Seems difficult with prompt engineering, with today's context windows.
Maybe possible with RLHF if you can reliably find and hire people who can identify good content from bad.
If the fate of my company depended on me building this feature by tomorrow, I would take a bunch of existing spam and low quality comments, create embeddings for them via the OpenAI api, average the vector, and then auto-flag new comments if their embedding vector too close to the spam vector.
I would use the LLM for a more modest goal: to reduce how "distinctive" the comment is.
"If you want to comment on my discussion site", I would tell my users, "you need to write in such a way that readers cannot easily tell who wrote the comment."
I'd really love to see some experiments here. If you do end up pursuing this, please come back here and share your results.
If we have better discussions, we'll make better decisions.
This is, perhaps, a pretty obvious idea.
Most online discussion takes place in virtual cesspits – Facebook, Twitter, the comments sections of news articles, etc. Social media and the ideological bubbles it promotes have been blamed for political polarization and ennui of young people around the world. Others have elaborated on this better than I can.
Sites like Stack Exchange and Reddit have made real efforts. The problem persists, so these solutions are at best incomplete. Of course some sites have excellent quality comments (for example, here at LessWrong), but these either have extremely narrow audiences or the hosts spend vast effort on manual moderation.
I'd like to see the wider culture have more discussion that consists of facts and reasoned arguments, not epithets and insults. Discussion that respects the Principle of Charity. Discussion where people try to seek truth and attempt to persuade rather than bludgeon those who disagree. Discussion where facts matter. I think such discussions are more fun for the participants (they are for me), more informative to readers, and lead to enlightenment and discovery.
PROPOSAL
When a commenter (let’s say on a news article, editorial, or blog post) drafts a post, the post content is reviewed by a LLM for conformity with “community values”. Those values are set by the host – the publication, website, etc. The host describes the values to the LLM in a prompt. The values reflect the kind of conversations the host wants to see on their platform – polite, respectful, rational, fact-driven, etc. Or not, as the case may be. They needn't (and probably shouldn't) involve “values” that shut down rational discussion or genuine disagreement (“poster must claim Earth is flat”, “poster must support Republican values”…), altho I suppose some people may want to try that.

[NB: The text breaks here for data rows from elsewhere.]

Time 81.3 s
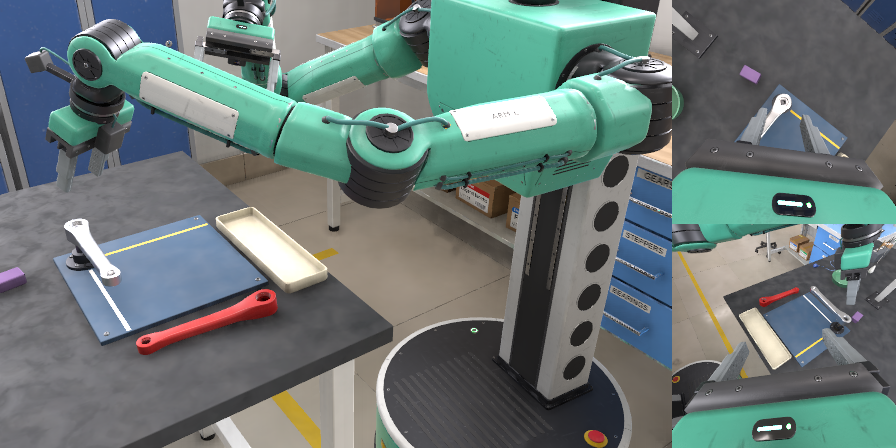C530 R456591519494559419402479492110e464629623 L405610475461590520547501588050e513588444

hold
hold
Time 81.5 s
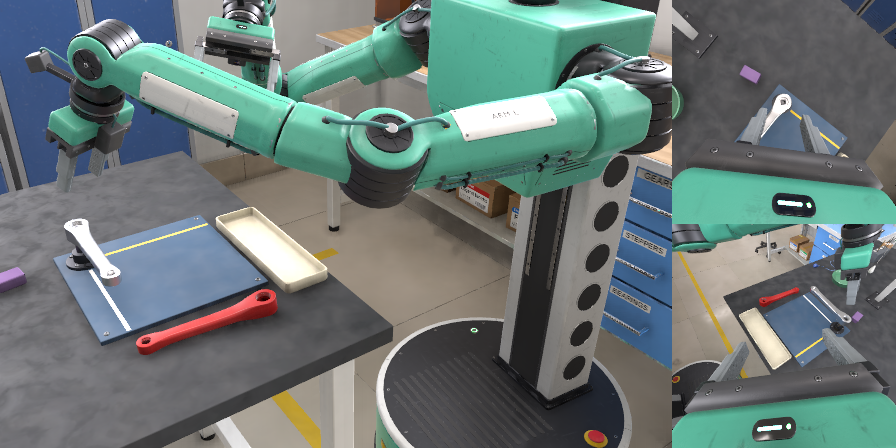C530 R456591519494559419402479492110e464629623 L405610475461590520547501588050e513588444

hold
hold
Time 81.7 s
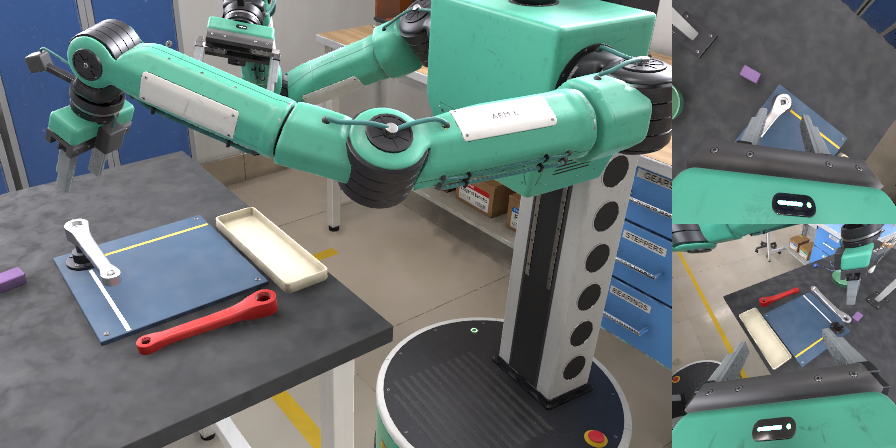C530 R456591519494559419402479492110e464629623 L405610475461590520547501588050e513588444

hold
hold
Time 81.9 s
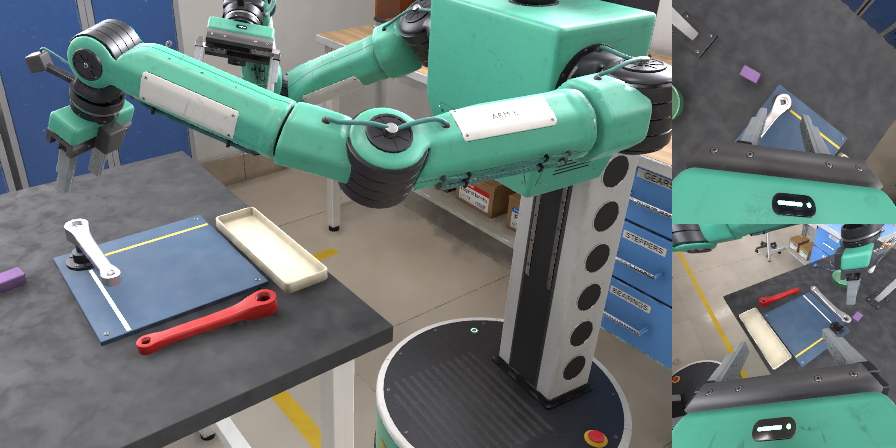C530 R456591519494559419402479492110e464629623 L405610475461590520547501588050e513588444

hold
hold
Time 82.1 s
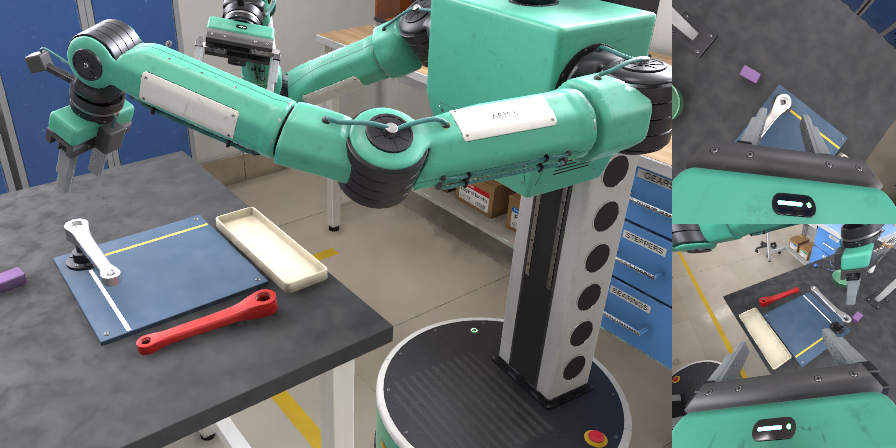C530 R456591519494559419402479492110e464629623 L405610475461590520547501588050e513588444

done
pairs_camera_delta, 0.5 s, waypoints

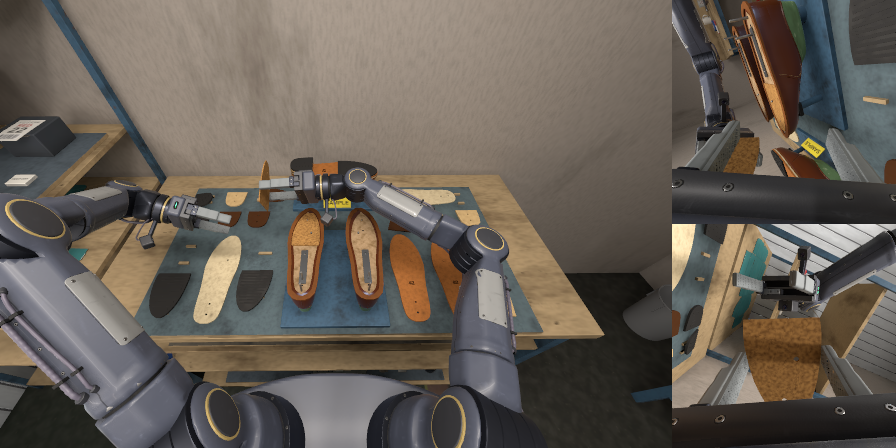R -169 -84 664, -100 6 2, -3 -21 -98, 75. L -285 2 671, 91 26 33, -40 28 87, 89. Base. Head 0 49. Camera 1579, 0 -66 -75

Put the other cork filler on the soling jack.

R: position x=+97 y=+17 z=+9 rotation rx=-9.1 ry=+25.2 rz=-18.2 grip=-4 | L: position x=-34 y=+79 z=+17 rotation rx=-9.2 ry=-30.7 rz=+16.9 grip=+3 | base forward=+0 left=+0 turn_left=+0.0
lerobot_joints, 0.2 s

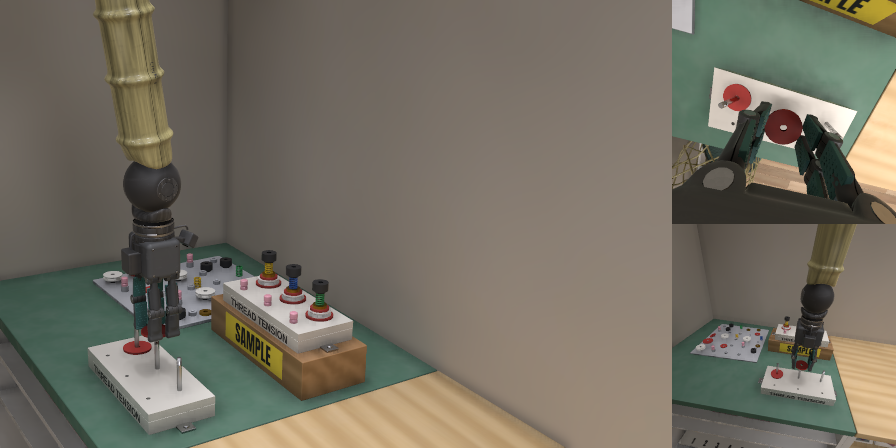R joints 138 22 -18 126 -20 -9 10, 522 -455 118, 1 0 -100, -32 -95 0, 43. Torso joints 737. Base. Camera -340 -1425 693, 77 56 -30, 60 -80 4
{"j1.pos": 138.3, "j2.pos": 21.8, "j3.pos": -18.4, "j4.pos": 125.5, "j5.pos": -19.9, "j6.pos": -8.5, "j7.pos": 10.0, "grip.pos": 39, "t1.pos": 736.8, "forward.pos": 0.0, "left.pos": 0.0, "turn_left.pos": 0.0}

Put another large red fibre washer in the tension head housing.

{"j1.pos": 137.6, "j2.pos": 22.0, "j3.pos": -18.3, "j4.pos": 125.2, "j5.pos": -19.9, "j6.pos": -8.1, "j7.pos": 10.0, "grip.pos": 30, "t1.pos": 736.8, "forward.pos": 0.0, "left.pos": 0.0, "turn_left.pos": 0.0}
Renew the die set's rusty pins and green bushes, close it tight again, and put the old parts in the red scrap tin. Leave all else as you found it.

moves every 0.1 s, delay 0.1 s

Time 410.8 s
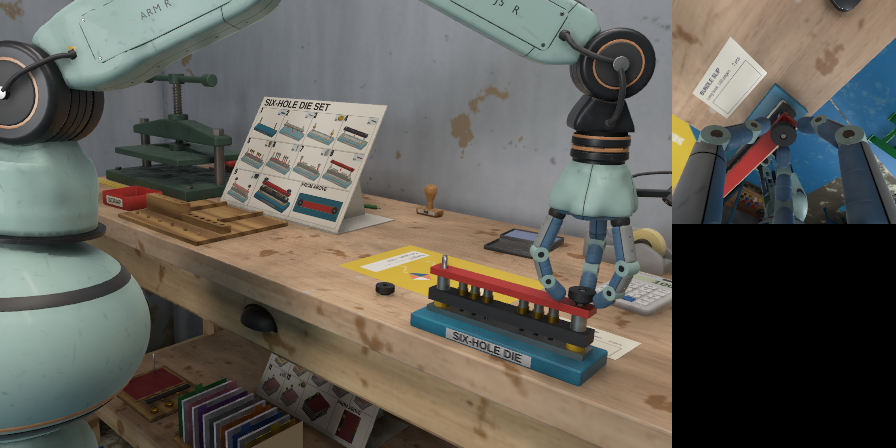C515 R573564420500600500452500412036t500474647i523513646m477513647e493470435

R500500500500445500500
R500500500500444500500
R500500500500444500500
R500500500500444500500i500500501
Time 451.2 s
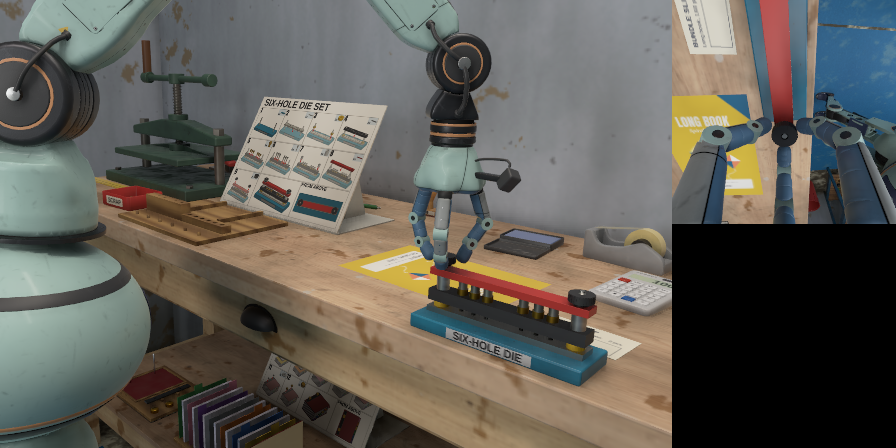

The commenter drafts a post in the currently-usual way, and clicks “post”. At that point the LLM reviews the comment (possibly along with the conversation so far, for context) and decides whether it meets community values for the site. If so, the comment is posted.
If not, the LLM explains to the poster what was wrong with the comment – it was insulting, it was illogical, it was…whatever. And perhaps offers a restatement or alternative wording. The poster may then modify their comment and try again. Perhaps the poster can argue with the LLM to try to convince it to change its opinion.
IMPORTANT ELABORATIONS
That's the core concept.
One reasonable objection is that this is, effectively, a censorship mechanism. As described, it is, but limited to a single host site. The Internet is full of discussions and people are free to leave sites they find too constraining, so I'm OK with that.
Still, there are many ways to loosen the censorship aspect, and perhaps those will work better. Below are a couple I’ve thought of.
OVERRIDE SYSTEMS
If the LLM says a post doesn’t meet local standards, the poster can override the LLM and post the comment anyway.
Such overrides would be allowed only if the poster has sufficient “override points”, which are consumed each time a poster overrides the LLM (perhaps a fixed number per post, or perhaps dependent on the how far out of spec the LLM deems the post).
Override points might be acquired:
Re buying with money, a poster could effectively bet the LLM about the outcome of human moderator review. Comments posted this way go online and also to a human moderator, who independently decides if the LLM was right. If so, the site keeps the money. If the moderator sides with poster, the points (or money) is returned.
The expenditure of override points is also valuable feedback to the site host who drafts the “community values” prompt – the host can see which posts required how many override points (and why, according to the LLM), and decide whether to modify the prompt.
READER-SIDE MODERATION
Another idea (credit here to Richard E.) is that all comments are posted, just with different ratings, and readers see whatever they’ve asked to see based on the ratings (and perhaps other criteria).
The LLM rates the comment on multiple independent scales – for example, politeness, logic, rationality, fact content, charity, etc., each scale defined in an LLM prompt by the host. The host offers a default set of thresholds or preferences for what readers see but readers are free to change those as they see fit.
(Letting readers define their own scales is possible but computationally expensive – each comment would need to be rated by the LLM for each reader, rather than just once when posted).
A points system could allow posters to modify a post's ratings, to promote something the LLM (or readers) would prefer not to see.